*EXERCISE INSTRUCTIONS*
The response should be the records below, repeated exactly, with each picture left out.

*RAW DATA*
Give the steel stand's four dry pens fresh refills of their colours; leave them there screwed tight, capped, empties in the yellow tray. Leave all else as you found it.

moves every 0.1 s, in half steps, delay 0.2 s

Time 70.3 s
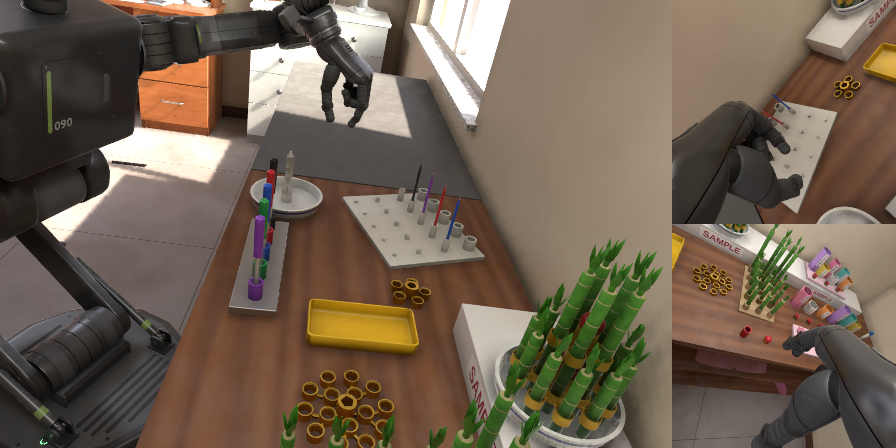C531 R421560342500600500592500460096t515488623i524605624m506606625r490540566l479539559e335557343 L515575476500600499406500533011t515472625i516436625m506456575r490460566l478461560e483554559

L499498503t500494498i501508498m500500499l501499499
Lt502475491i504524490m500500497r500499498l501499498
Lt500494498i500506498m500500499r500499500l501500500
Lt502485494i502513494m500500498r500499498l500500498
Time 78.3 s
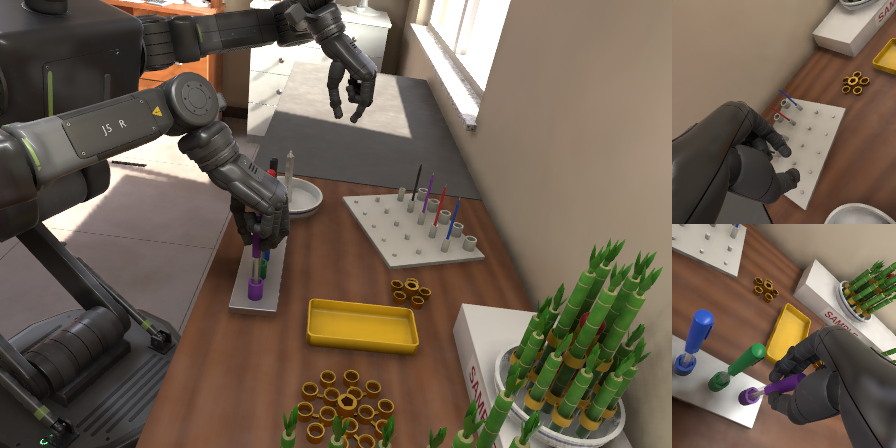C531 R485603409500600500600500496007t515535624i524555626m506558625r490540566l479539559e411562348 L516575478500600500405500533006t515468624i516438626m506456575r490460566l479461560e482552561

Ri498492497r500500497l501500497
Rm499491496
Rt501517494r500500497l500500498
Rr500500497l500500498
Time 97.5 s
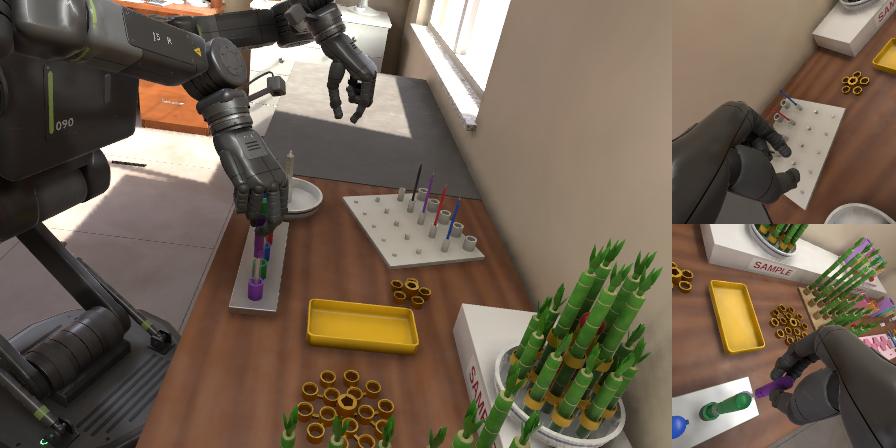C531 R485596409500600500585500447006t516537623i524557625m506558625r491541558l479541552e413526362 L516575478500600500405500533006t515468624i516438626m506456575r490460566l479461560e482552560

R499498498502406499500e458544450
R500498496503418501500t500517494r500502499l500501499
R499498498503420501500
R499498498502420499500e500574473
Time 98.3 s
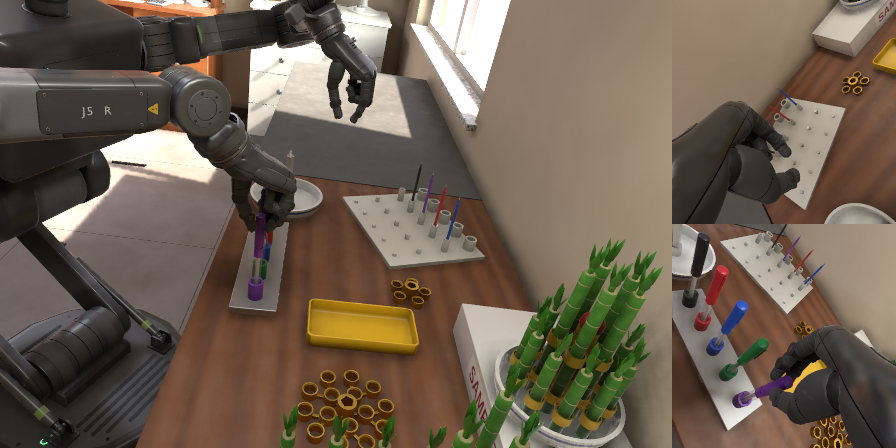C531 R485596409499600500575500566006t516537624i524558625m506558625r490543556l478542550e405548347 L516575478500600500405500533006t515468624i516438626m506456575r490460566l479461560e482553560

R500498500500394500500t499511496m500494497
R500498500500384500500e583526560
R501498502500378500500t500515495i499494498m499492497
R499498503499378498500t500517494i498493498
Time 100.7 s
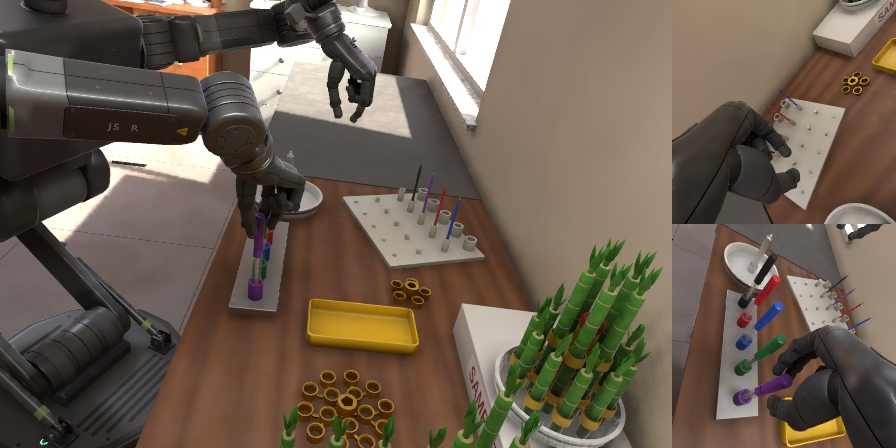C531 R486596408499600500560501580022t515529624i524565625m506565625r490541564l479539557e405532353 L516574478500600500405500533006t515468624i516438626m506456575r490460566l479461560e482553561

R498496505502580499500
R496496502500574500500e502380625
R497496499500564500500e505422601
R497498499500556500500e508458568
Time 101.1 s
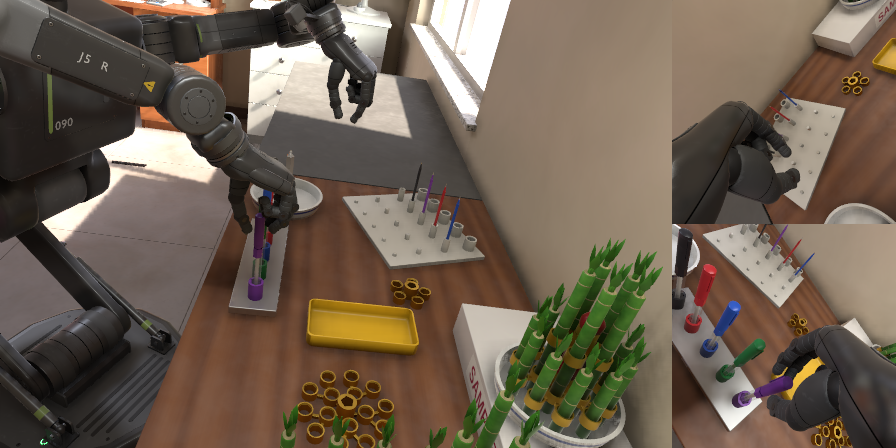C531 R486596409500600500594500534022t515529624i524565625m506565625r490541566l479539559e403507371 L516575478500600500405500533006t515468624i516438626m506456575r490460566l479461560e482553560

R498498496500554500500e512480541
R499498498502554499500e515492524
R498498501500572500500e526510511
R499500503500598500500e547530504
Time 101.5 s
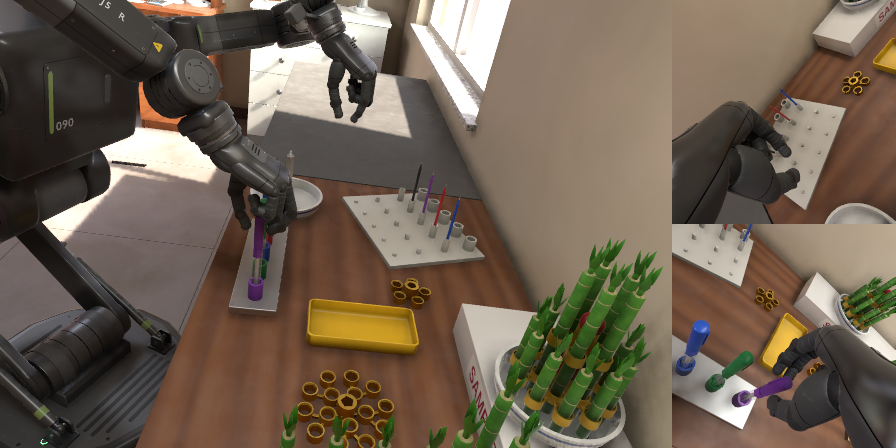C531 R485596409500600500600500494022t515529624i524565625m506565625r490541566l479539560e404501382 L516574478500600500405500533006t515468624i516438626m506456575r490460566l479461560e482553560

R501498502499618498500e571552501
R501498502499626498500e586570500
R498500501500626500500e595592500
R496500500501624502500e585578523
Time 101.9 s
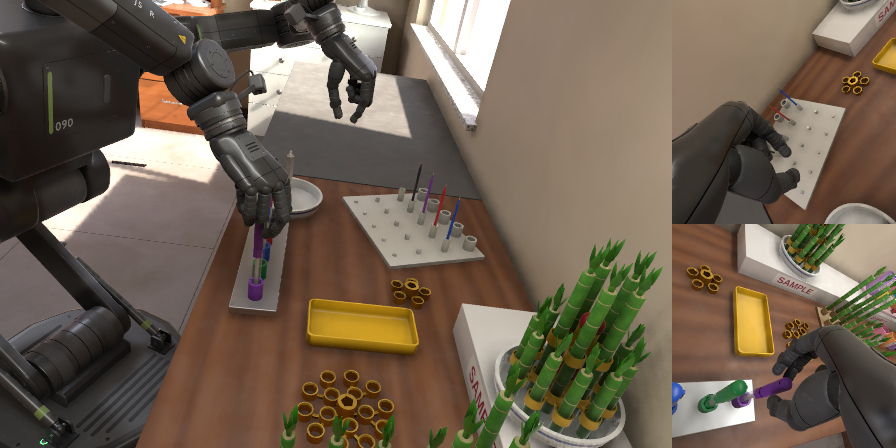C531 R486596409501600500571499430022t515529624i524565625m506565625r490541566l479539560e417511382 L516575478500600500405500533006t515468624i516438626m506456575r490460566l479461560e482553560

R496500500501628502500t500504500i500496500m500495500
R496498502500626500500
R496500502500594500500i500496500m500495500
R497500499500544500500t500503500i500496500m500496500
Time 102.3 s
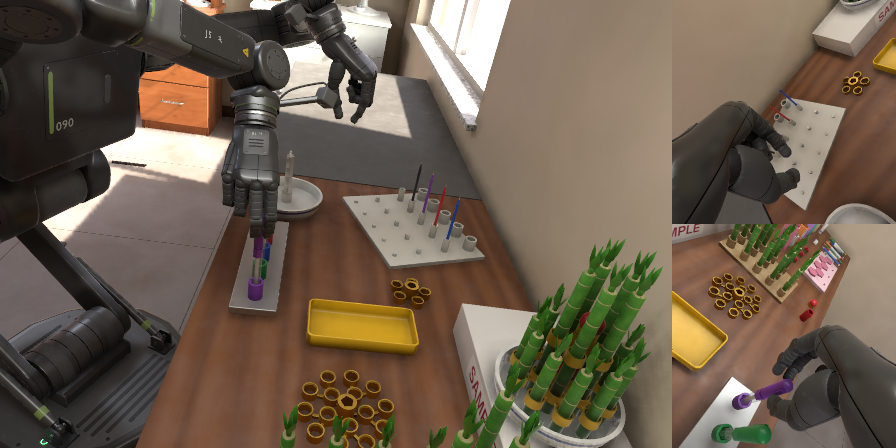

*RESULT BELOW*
Give the steel stand's four dry pens fresh refills of their colours; leave them there screwed tight, capped, empties in the yellow tray. Leave all else as you found it.

moves every 0.1 s, in half steps, delay 0.2 s

Time 70.3 s
C531 R421560342500600500592500460096t515488623i524605624m506606625r490540566l479539559e335557343 L515575476500600499406500533011t515472625i516436625m506456575r490460566l478461560e483554559

L499498503t500494498i501508498m500500499l501499499
Lt502475491i504524490m500500497r500499498l501499498
Lt500494498i500506498m500500499r500499500l501500500
Lt502485494i502513494m500500498r500499498l500500498
Time 78.3 s
C531 R485603409500600500600500496007t515535624i524555626m506558625r490540566l479539559e411562348 L516575478500600500405500533006t515468624i516438626m506456575r490460566l479461560e482552561

Ri498492497r500500497l501500497
Rm499491496
Rt501517494r500500497l500500498
Rr500500497l500500498
Time 97.5 s
C531 R485596409500600500585500447006t516537623i524557625m506558625r491541558l479541552e413526362 L516575478500600500405500533006t515468624i516438626m506456575r490460566l479461560e482552560

R499498498502406499500e458544450
R500498496503418501500t500517494r500502499l500501499
R499498498503420501500
R499498498502420499500e500574473
Time 98.3 s
C531 R485596409499600500575500566006t516537624i524558625m506558625r490543556l478542550e405548347 L516575478500600500405500533006t515468624i516438626m506456575r490460566l479461560e482553560

R500498500500394500500t499511496m500494497
R500498500500384500500e583526560
R501498502500378500500t500515495i499494498m499492497
R499498503499378498500t500517494i498493498
Time 100.7 s
C531 R486596408499600500560501580022t515529624i524565625m506565625r490541564l479539557e405532353 L516574478500600500405500533006t515468624i516438626m506456575r490460566l479461560e482553561

R498496505502580499500
R496496502500574500500e502380625
R497496499500564500500e505422601
R497498499500556500500e508458568
Time 101.1 s
C531 R486596409500600500594500534022t515529624i524565625m506565625r490541566l479539559e403507371 L516575478500600500405500533006t515468624i516438626m506456575r490460566l479461560e482553560

R498498496500554500500e512480541
R499498498502554499500e515492524
R498498501500572500500e526510511
R499500503500598500500e547530504
Time 101.5 s
C531 R485596409500600500600500494022t515529624i524565625m506565625r490541566l479539560e404501382 L516574478500600500405500533006t515468624i516438626m506456575r490460566l479461560e482553560

R501498502499618498500e571552501
R501498502499626498500e586570500
R498500501500626500500e595592500
R496500500501624502500e585578523
Time 101.9 s
C531 R486596409501600500571499430022t515529624i524565625m506565625r490541566l479539560e417511382 L516575478500600500405500533006t515468624i516438626m506456575r490460566l479461560e482553560

R496500500501628502500t500504500i500496500m500495500
R496498502500626500500
R496500502500594500500i500496500m500495500
R497500499500544500500t500503500i500496500m500496500
Time 102.3 s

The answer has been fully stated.